Don’t you just hate mobile phone companies?

It’s hard to do without a mobile phone these days. Whether it’s for ringing home, keeping in touch with friends or using the Internet on the move to access e-mail, update Facebook and Twitter or access information via the Internet. The trouble with them is that to use one you have to deal with mobile phone companies. They are all only to keen to try and sell you a deal, but in my experience customer service is appalling and they do everything they can to make money out of us.  Recently I’ve had experiences with three companies which makes me question their business practices.

Case 1 – the water damage con

I took out a contract on a high-end smartphone. After 6 months I had a problem when I tried to update the firmware. It froze and wouldn’t turn on. So I took it back to the shop who sent it away for repair under warranty. It came back a few days later unfixed. I was told it was water damaged.

 Well that was nonsense. I don’t know what they found (they showed me a meaningless picture but my phone hadn’t been anywhere near water) but insisted the warranty was void and they weren’t going to fix it (but would sell me a new phone to resolve my problem, of course). I wasn’t chuffed to put it mildly. But when I got it home I found that when I turned it on it worked. I suspect a hard reset was all that was needed (wish I’d tried that first).

Looking at the net there are loads of people who have suffered from the “water damage” con. It seems to me that either the phone companies are selling faulty goods (which can’t cope with normal atmospheric humidity) or they’re deliberatley looking for non-existent faults to wriggle out of their warranty obligations and make more money by selling the victim another phone. 

The company in this case? – Vodafone .

Case 2 – Failing to cancel a contract

My wife took out a contract for my daughter. She rang up to cancel it when my daughter took out a new contract with the same company. My wife rang up and cancelled it.  A bill arrived every month.

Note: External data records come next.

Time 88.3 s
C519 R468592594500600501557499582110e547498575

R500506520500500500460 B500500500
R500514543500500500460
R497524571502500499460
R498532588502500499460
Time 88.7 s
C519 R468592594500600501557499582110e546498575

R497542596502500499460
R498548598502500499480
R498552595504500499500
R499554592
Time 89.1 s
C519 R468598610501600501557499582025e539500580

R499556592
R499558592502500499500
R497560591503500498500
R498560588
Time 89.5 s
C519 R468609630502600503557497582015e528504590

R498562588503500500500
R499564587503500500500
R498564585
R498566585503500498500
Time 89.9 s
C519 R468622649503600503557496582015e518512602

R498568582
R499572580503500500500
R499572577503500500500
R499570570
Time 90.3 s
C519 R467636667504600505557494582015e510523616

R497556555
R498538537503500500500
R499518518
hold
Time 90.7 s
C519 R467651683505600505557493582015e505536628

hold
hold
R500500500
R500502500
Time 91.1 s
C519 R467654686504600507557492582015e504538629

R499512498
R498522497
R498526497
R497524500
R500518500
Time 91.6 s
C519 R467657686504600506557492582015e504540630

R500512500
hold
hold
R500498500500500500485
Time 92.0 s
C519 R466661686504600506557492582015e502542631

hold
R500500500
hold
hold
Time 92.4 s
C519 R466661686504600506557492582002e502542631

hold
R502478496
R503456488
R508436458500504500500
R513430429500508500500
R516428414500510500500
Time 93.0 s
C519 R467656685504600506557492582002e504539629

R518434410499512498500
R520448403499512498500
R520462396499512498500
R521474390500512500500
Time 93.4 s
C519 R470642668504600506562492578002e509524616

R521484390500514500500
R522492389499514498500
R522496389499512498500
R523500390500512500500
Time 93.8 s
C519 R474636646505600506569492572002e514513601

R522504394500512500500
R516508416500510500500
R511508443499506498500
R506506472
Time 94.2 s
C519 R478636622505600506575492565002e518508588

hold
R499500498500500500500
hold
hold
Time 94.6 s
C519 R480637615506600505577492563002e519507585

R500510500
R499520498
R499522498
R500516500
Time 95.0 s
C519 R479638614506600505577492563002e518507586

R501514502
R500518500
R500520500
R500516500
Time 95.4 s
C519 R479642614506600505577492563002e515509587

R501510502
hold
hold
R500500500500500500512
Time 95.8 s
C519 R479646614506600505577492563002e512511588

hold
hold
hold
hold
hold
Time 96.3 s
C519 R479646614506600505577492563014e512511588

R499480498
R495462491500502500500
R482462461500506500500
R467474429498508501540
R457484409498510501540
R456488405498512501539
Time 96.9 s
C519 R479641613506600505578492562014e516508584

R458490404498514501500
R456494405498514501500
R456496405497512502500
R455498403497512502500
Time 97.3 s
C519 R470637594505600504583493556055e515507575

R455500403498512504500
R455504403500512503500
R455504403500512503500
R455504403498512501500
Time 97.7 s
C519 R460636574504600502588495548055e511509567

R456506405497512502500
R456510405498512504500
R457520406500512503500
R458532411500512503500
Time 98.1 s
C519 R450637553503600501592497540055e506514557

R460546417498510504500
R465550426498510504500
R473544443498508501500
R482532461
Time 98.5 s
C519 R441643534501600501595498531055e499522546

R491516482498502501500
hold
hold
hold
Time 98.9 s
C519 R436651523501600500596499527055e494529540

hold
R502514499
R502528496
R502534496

This month my daughter cancelled her contract. A bill still arrived. Turns out that they weren’t sending out a hard copy bill for the newer contract (it seems it could only be accessed on the net). The bill that had been arriving had been for the older contract which my wife had cancelled. On ringing the company they acknowledged that they had a record of the instruction to cancel the contract – they just hadn’t done it and had continued to bill us.

The company in this case? T-Mobile 

Case 3 – Charging for customer service calls

T-Mobile have the cheek to charge 25 pence for every call to customer services – even if its to sort out a problem they have caused. Disgraceful.

Case 4 – Failure to cancel expensive insurance

My daughter replaced her T-Mobile phone with a new one from another company. She was talked into signing up for the company’s insurance on the basis that she could “cancel it within 14 days and pay nothing”. She found cheaper insurance elsewhere so rang in and cancelled the insurance. Guess what?- her bill included a charge for the insurance

Company this time? O2

Conclusion

We’ve experienced problems with three different companies. The most generous conclusion I can draw from all of these cases is that the companies are  incompetent. They can’t really be dishonest can they?